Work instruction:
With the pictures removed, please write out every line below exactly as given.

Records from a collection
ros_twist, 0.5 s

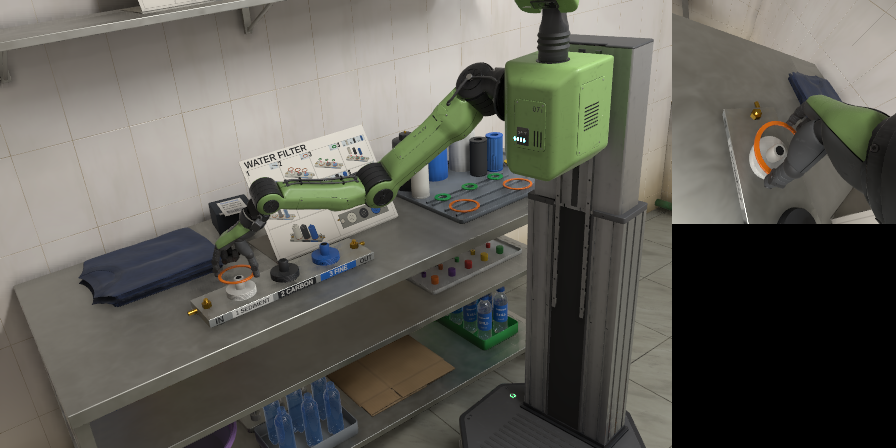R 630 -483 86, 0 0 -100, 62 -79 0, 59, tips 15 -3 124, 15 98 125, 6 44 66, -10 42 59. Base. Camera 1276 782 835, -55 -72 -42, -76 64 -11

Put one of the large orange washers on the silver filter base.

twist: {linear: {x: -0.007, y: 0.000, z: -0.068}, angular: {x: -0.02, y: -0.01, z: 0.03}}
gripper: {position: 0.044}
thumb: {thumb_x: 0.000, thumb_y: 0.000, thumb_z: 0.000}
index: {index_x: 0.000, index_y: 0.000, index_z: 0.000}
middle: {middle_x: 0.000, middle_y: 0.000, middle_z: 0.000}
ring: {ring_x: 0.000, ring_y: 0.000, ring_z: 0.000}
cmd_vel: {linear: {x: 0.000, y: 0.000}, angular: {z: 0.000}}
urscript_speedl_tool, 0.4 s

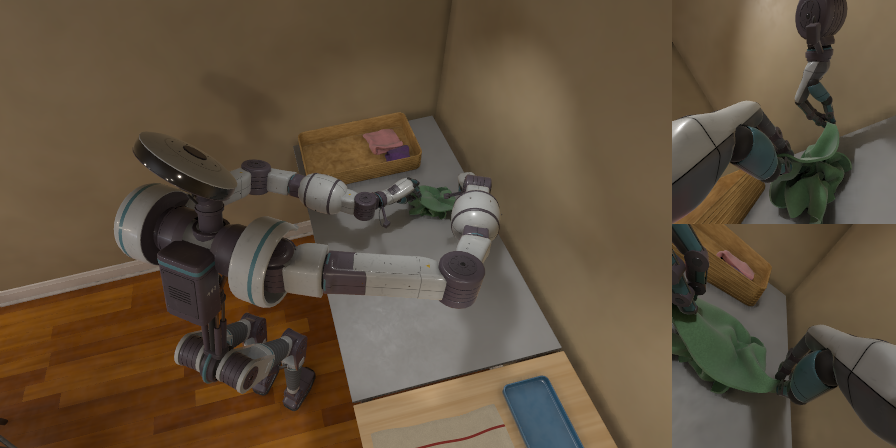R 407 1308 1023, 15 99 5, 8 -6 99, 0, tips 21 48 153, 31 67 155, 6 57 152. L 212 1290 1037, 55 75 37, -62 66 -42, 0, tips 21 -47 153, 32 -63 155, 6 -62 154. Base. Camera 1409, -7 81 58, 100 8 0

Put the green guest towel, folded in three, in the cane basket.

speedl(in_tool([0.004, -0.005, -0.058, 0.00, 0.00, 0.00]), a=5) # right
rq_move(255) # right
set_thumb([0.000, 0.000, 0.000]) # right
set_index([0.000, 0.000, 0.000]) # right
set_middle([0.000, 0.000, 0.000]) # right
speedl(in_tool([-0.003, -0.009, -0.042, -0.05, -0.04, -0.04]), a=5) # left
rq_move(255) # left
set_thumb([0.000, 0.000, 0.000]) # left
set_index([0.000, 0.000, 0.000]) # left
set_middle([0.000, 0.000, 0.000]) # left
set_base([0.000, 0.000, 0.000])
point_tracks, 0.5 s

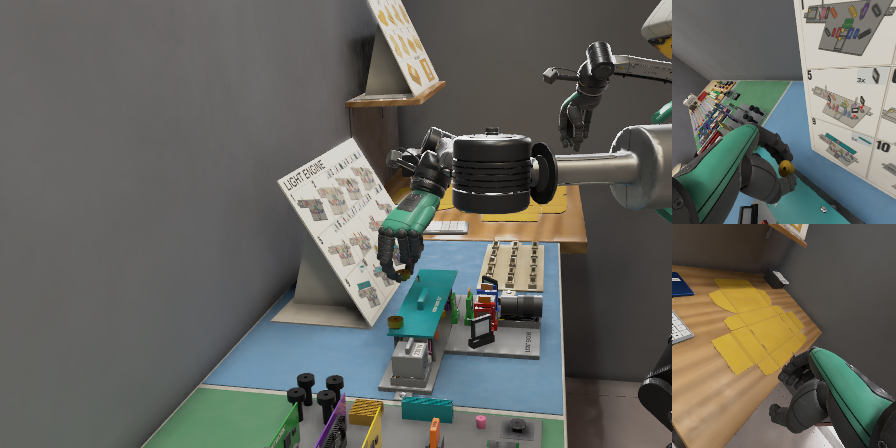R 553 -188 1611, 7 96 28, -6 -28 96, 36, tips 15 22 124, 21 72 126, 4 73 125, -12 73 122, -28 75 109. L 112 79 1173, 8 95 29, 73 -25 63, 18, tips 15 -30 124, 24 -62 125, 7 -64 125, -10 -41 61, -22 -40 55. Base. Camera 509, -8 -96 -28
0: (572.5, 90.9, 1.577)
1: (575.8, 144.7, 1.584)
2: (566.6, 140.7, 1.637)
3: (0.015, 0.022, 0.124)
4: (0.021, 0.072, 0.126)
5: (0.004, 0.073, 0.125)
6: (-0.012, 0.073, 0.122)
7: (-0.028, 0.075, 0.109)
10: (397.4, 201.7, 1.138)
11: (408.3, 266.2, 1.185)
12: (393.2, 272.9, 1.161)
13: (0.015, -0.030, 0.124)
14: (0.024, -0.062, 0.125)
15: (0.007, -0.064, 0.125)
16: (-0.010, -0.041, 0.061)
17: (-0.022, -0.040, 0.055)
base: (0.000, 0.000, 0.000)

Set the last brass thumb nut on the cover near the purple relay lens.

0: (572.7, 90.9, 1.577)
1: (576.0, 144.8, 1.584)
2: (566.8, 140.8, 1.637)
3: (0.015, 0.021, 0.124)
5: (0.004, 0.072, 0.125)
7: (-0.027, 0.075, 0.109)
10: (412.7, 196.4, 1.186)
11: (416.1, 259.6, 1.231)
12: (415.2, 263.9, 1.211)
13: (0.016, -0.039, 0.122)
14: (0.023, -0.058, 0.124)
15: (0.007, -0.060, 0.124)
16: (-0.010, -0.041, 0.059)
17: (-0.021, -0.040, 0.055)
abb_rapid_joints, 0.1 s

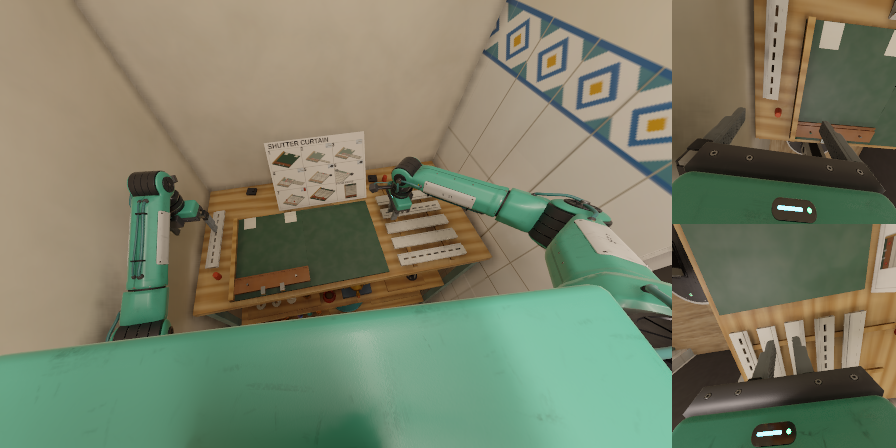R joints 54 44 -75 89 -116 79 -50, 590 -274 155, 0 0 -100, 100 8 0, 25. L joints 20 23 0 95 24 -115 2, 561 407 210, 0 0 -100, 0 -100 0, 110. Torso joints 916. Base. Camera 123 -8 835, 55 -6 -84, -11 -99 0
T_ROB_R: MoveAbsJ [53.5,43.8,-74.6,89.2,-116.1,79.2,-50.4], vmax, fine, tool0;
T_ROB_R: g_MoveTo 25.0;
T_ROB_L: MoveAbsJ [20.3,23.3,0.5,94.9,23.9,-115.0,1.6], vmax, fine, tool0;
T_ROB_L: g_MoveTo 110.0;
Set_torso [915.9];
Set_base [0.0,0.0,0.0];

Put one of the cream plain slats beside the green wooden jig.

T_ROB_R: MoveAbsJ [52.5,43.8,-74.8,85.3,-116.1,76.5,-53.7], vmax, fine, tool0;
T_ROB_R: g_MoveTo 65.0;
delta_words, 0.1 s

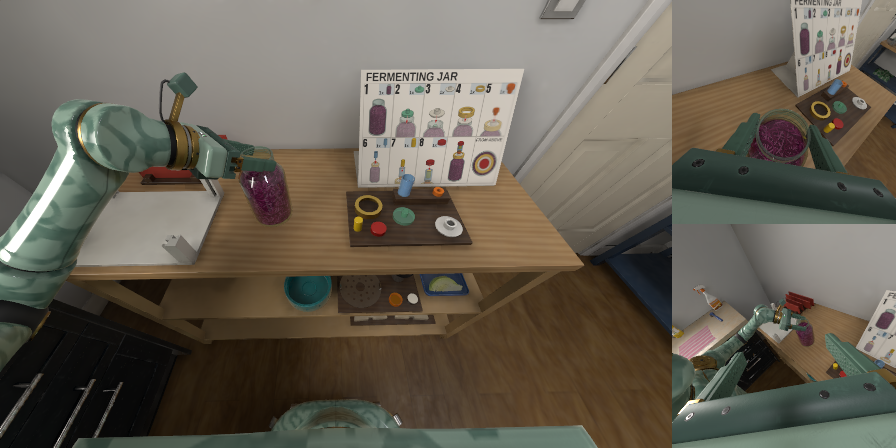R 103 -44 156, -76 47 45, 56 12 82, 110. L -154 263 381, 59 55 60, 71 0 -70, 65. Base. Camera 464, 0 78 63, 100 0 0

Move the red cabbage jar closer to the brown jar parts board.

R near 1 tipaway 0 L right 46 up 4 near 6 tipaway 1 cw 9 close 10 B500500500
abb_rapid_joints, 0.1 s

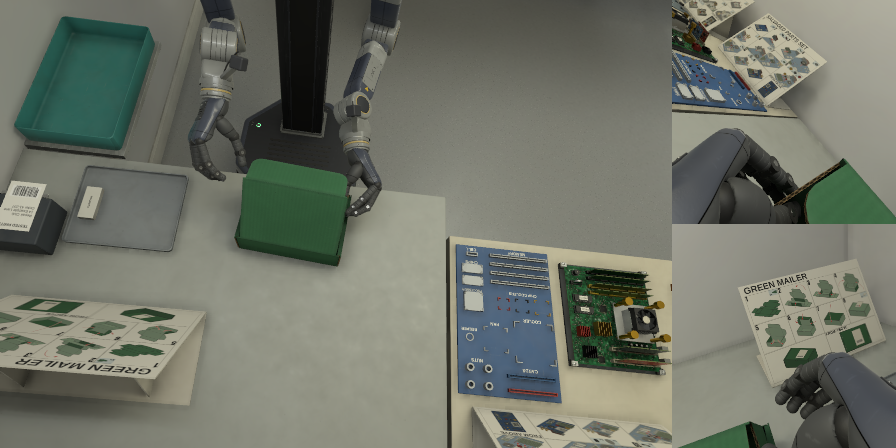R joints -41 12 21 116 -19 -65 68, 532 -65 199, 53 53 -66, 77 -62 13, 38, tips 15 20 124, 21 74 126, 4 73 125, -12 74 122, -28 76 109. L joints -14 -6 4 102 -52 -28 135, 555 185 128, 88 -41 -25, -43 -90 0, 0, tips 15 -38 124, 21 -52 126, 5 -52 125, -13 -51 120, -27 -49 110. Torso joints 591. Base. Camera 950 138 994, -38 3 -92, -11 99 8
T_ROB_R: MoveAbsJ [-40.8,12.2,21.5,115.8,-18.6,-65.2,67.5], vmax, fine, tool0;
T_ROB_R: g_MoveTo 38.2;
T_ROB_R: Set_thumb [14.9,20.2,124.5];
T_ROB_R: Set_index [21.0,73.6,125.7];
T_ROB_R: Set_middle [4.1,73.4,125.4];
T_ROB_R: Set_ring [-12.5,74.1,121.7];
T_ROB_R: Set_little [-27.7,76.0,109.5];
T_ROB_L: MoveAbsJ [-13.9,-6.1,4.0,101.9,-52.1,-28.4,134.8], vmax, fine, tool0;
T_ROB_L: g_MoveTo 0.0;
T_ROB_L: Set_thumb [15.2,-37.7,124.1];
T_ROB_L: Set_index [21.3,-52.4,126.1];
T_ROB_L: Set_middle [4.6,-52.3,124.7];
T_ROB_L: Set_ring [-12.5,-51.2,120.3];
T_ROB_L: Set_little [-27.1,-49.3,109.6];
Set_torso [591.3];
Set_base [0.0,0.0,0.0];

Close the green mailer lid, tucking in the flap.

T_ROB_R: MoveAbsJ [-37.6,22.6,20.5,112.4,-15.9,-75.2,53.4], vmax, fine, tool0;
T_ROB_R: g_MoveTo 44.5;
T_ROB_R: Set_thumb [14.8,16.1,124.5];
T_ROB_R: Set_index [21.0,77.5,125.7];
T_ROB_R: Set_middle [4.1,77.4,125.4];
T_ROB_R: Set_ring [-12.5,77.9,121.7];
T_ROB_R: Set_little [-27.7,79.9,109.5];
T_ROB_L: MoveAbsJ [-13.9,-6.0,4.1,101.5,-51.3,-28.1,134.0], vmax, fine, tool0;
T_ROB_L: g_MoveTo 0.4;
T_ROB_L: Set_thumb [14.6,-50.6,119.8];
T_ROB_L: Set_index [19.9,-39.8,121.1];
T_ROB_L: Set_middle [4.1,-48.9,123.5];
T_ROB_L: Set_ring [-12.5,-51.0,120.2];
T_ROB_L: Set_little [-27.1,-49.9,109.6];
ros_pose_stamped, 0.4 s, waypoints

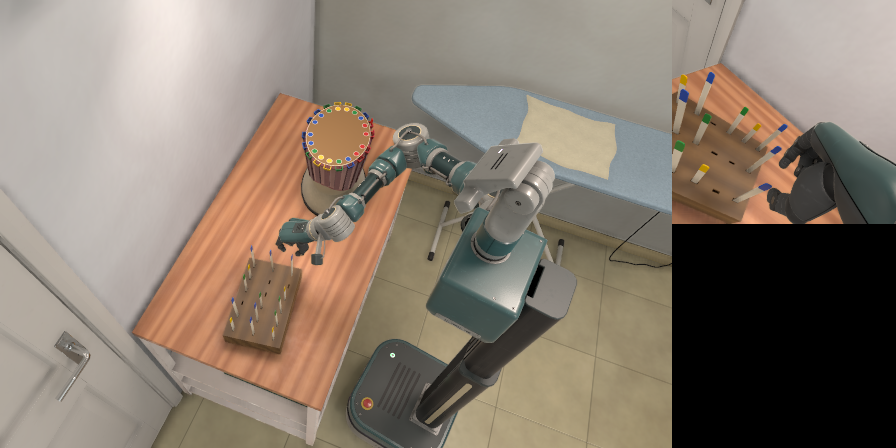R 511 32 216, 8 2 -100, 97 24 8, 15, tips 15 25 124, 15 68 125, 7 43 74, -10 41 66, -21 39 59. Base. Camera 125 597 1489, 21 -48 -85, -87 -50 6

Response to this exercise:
ros_twist, 0.5 s

R 630 -483 86, 0 0 -100, 62 -79 0, 59, tips 15 -3 124, 15 98 125, 6 44 66, -10 42 59. Base. Camera 1276 782 835, -55 -72 -42, -76 64 -11

Put one of the large orange washers on the silver filter base.

twist: {linear: {x: -0.007, y: 0.000, z: -0.068}, angular: {x: -0.02, y: -0.01, z: 0.03}}
gripper: {position: 0.044}
thumb: {thumb_x: 0.000, thumb_y: 0.000, thumb_z: 0.000}
index: {index_x: 0.000, index_y: 0.000, index_z: 0.000}
middle: {middle_x: 0.000, middle_y: 0.000, middle_z: 0.000}
ring: {ring_x: 0.000, ring_y: 0.000, ring_z: 0.000}
cmd_vel: {linear: {x: 0.000, y: 0.000}, angular: {z: 0.000}}
urscript_speedl_tool, 0.4 s

R 407 1308 1023, 15 99 5, 8 -6 99, 0, tips 21 48 153, 31 67 155, 6 57 152. L 212 1290 1037, 55 75 37, -62 66 -42, 0, tips 21 -47 153, 32 -63 155, 6 -62 154. Base. Camera 1409, -7 81 58, 100 8 0

Put the green guest towel, folded in three, in the cane basket.

speedl(in_tool([0.004, -0.005, -0.058, 0.00, 0.00, 0.00]), a=5) # right
rq_move(255) # right
set_thumb([0.000, 0.000, 0.000]) # right
set_index([0.000, 0.000, 0.000]) # right
set_middle([0.000, 0.000, 0.000]) # right
speedl(in_tool([-0.003, -0.009, -0.042, -0.05, -0.04, -0.04]), a=5) # left
rq_move(255) # left
set_thumb([0.000, 0.000, 0.000]) # left
set_index([0.000, 0.000, 0.000]) # left
set_middle([0.000, 0.000, 0.000]) # left
set_base([0.000, 0.000, 0.000])
point_tracks, 0.5 s

R 553 -188 1611, 7 96 28, -6 -28 96, 36, tips 15 22 124, 21 72 126, 4 73 125, -12 73 122, -28 75 109. L 112 79 1173, 8 95 29, 73 -25 63, 18, tips 15 -30 124, 24 -62 125, 7 -64 125, -10 -41 61, -22 -40 55. Base. Camera 509, -8 -96 -28
0: (572.5, 90.9, 1.577)
1: (575.8, 144.7, 1.584)
2: (566.6, 140.7, 1.637)
3: (0.015, 0.022, 0.124)
4: (0.021, 0.072, 0.126)
5: (0.004, 0.073, 0.125)
6: (-0.012, 0.073, 0.122)
7: (-0.028, 0.075, 0.109)
10: (397.4, 201.7, 1.138)
11: (408.3, 266.2, 1.185)
12: (393.2, 272.9, 1.161)
13: (0.015, -0.030, 0.124)
14: (0.024, -0.062, 0.125)
15: (0.007, -0.064, 0.125)
16: (-0.010, -0.041, 0.061)
17: (-0.022, -0.040, 0.055)
base: (0.000, 0.000, 0.000)

Set the last brass thumb nut on the cover near the purple relay lens.

0: (572.7, 90.9, 1.577)
1: (576.0, 144.8, 1.584)
2: (566.8, 140.8, 1.637)
3: (0.015, 0.021, 0.124)
5: (0.004, 0.072, 0.125)
7: (-0.027, 0.075, 0.109)
10: (412.7, 196.4, 1.186)
11: (416.1, 259.6, 1.231)
12: (415.2, 263.9, 1.211)
13: (0.016, -0.039, 0.122)
14: (0.023, -0.058, 0.124)
15: (0.007, -0.060, 0.124)
16: (-0.010, -0.041, 0.059)
17: (-0.021, -0.040, 0.055)
abb_rapid_joints, 0.1 s

R joints 54 44 -75 89 -116 79 -50, 590 -274 155, 0 0 -100, 100 8 0, 25. L joints 20 23 0 95 24 -115 2, 561 407 210, 0 0 -100, 0 -100 0, 110. Torso joints 916. Base. Camera 123 -8 835, 55 -6 -84, -11 -99 0
T_ROB_R: MoveAbsJ [53.5,43.8,-74.6,89.2,-116.1,79.2,-50.4], vmax, fine, tool0;
T_ROB_R: g_MoveTo 25.0;
T_ROB_L: MoveAbsJ [20.3,23.3,0.5,94.9,23.9,-115.0,1.6], vmax, fine, tool0;
T_ROB_L: g_MoveTo 110.0;
Set_torso [915.9];
Set_base [0.0,0.0,0.0];

Put one of the cream plain slats beside the green wooden jig.

T_ROB_R: MoveAbsJ [52.5,43.8,-74.8,85.3,-116.1,76.5,-53.7], vmax, fine, tool0;
T_ROB_R: g_MoveTo 65.0;
delta_words, 0.1 s

R 103 -44 156, -76 47 45, 56 12 82, 110. L -154 263 381, 59 55 60, 71 0 -70, 65. Base. Camera 464, 0 78 63, 100 0 0

Move the red cabbage jar closer to the brown jar parts board.

R near 1 tipaway 0 L right 46 up 4 near 6 tipaway 1 cw 9 close 10 B500500500
abb_rapid_joints, 0.1 s

R joints -41 12 21 116 -19 -65 68, 532 -65 199, 53 53 -66, 77 -62 13, 38, tips 15 20 124, 21 74 126, 4 73 125, -12 74 122, -28 76 109. L joints -14 -6 4 102 -52 -28 135, 555 185 128, 88 -41 -25, -43 -90 0, 0, tips 15 -38 124, 21 -52 126, 5 -52 125, -13 -51 120, -27 -49 110. Torso joints 591. Base. Camera 950 138 994, -38 3 -92, -11 99 8
T_ROB_R: MoveAbsJ [-40.8,12.2,21.5,115.8,-18.6,-65.2,67.5], vmax, fine, tool0;
T_ROB_R: g_MoveTo 38.2;
T_ROB_R: Set_thumb [14.9,20.2,124.5];
T_ROB_R: Set_index [21.0,73.6,125.7];
T_ROB_R: Set_middle [4.1,73.4,125.4];
T_ROB_R: Set_ring [-12.5,74.1,121.7];
T_ROB_R: Set_little [-27.7,76.0,109.5];
T_ROB_L: MoveAbsJ [-13.9,-6.1,4.0,101.9,-52.1,-28.4,134.8], vmax, fine, tool0;
T_ROB_L: g_MoveTo 0.0;
T_ROB_L: Set_thumb [15.2,-37.7,124.1];
T_ROB_L: Set_index [21.3,-52.4,126.1];
T_ROB_L: Set_middle [4.6,-52.3,124.7];
T_ROB_L: Set_ring [-12.5,-51.2,120.3];
T_ROB_L: Set_little [-27.1,-49.3,109.6];
Set_torso [591.3];
Set_base [0.0,0.0,0.0];

Close the green mailer lid, tucking in the flap.

T_ROB_R: MoveAbsJ [-37.6,22.6,20.5,112.4,-15.9,-75.2,53.4], vmax, fine, tool0;
T_ROB_R: g_MoveTo 44.5;
T_ROB_R: Set_thumb [14.8,16.1,124.5];
T_ROB_R: Set_index [21.0,77.5,125.7];
T_ROB_R: Set_middle [4.1,77.4,125.4];
T_ROB_R: Set_ring [-12.5,77.9,121.7];
T_ROB_R: Set_little [-27.7,79.9,109.5];
T_ROB_L: MoveAbsJ [-13.9,-6.0,4.1,101.5,-51.3,-28.1,134.0], vmax, fine, tool0;
T_ROB_L: g_MoveTo 0.4;
T_ROB_L: Set_thumb [14.6,-50.6,119.8];
T_ROB_L: Set_index [19.9,-39.8,121.1];
T_ROB_L: Set_middle [4.1,-48.9,123.5];
T_ROB_L: Set_ring [-12.5,-51.0,120.2];
T_ROB_L: Set_little [-27.1,-49.9,109.6];
ros_pose_stamped, 0.4 s, waypoints

R 511 32 216, 8 2 -100, 97 24 8, 15, tips 15 25 124, 15 68 125, 7 43 74, -10 41 66, -21 39 59. Base. Camera 125 597 1489, 21 -48 -85, -87 -50 6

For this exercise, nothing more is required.